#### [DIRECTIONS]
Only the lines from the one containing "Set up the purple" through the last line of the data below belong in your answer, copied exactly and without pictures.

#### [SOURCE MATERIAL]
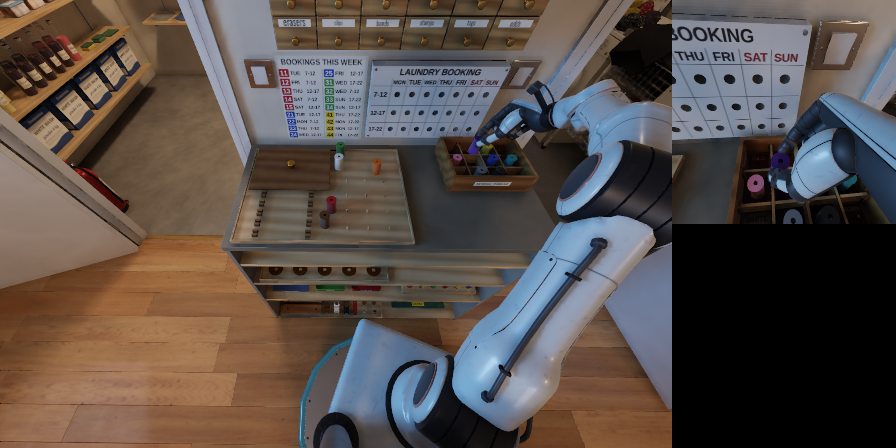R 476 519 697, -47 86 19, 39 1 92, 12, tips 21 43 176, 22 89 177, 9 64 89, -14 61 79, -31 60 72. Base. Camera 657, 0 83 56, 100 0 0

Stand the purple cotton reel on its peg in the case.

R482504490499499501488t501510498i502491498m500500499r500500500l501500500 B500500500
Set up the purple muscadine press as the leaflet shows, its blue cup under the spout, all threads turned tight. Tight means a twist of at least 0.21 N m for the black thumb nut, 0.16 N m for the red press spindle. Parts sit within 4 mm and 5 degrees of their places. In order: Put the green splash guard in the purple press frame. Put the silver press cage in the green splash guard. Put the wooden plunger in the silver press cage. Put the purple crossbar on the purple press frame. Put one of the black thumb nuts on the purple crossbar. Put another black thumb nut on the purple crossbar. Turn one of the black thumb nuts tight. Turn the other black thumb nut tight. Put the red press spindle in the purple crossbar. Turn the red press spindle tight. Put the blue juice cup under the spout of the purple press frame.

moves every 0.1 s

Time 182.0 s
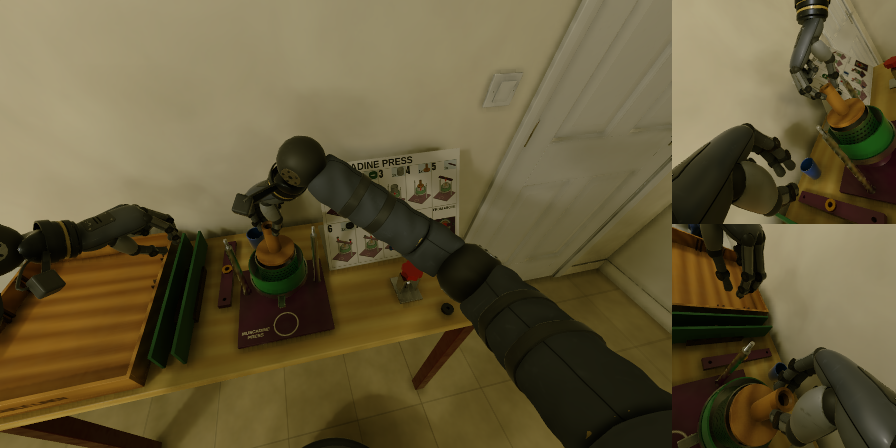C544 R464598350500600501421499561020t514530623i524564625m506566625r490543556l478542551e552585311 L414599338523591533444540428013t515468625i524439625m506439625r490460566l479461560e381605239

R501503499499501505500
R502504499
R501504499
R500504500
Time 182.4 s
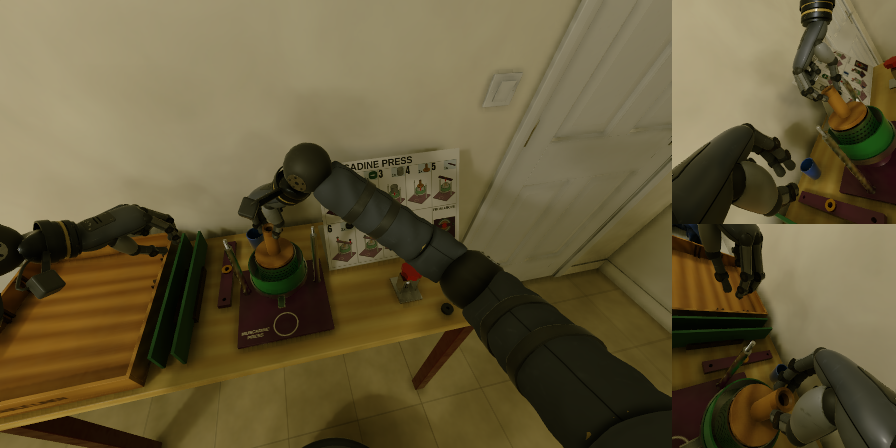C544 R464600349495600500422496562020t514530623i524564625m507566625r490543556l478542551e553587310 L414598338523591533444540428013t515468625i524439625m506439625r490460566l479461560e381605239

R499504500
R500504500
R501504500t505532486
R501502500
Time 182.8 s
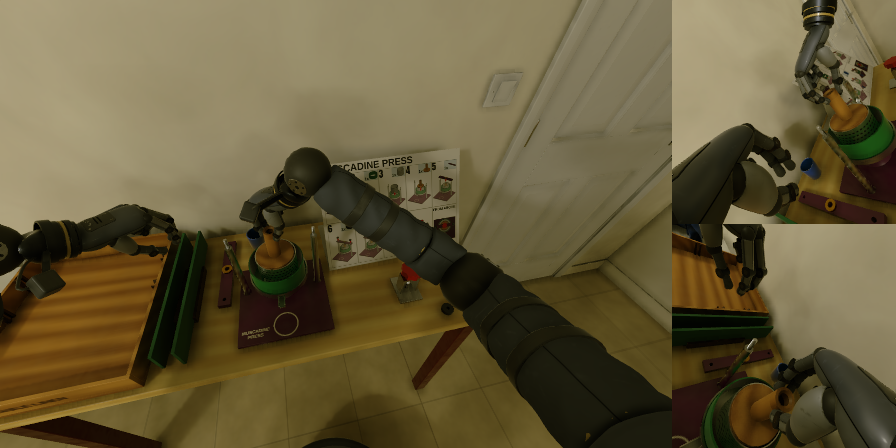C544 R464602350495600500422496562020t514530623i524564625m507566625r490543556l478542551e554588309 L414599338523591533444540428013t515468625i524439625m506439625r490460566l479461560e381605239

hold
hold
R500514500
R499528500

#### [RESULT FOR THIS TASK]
Set up the purple muscadine press as the leaflet shows, its blue cup under the spout, all threads turned tight. Tight means a twist of at least 0.21 N m for the black thumb nut, 0.16 N m for the red press spindle. Parts sit within 4 mm and 5 degrees of their places. In order: Put the green splash guard in the purple press frame. Put the silver press cage in the green splash guard. Put the wooden plunger in the silver press cage. Put the purple crossbar on the purple press frame. Put one of the black thumb nuts on the purple crossbar. Put another black thumb nut on the purple crossbar. Turn one of the black thumb nuts tight. Turn the other black thumb nut tight. Put the red press spindle in the purple crossbar. Turn the red press spindle tight. Put the blue juice cup under the spout of the purple press frame.

moves every 0.1 s

Time 182.0 s
C544 R464598350500600501421499561020t514530623i524564625m506566625r490543556l478542551e552585311 L414599338523591533444540428013t515468625i524439625m506439625r490460566l479461560e381605239

R501503499499501505500
R502504499
R501504499
R500504500
Time 182.4 s
C544 R464600349495600500422496562020t514530623i524564625m507566625r490543556l478542551e553587310 L414598338523591533444540428013t515468625i524439625m506439625r490460566l479461560e381605239

R499504500
R500504500
R501504500t505532486
R501502500
Time 182.8 s
C544 R464602350495600500422496562020t514530623i524564625m507566625r490543556l478542551e554588309 L414599338523591533444540428013t515468625i524439625m506439625r490460566l479461560e381605239

hold
hold
R500514500
R499528500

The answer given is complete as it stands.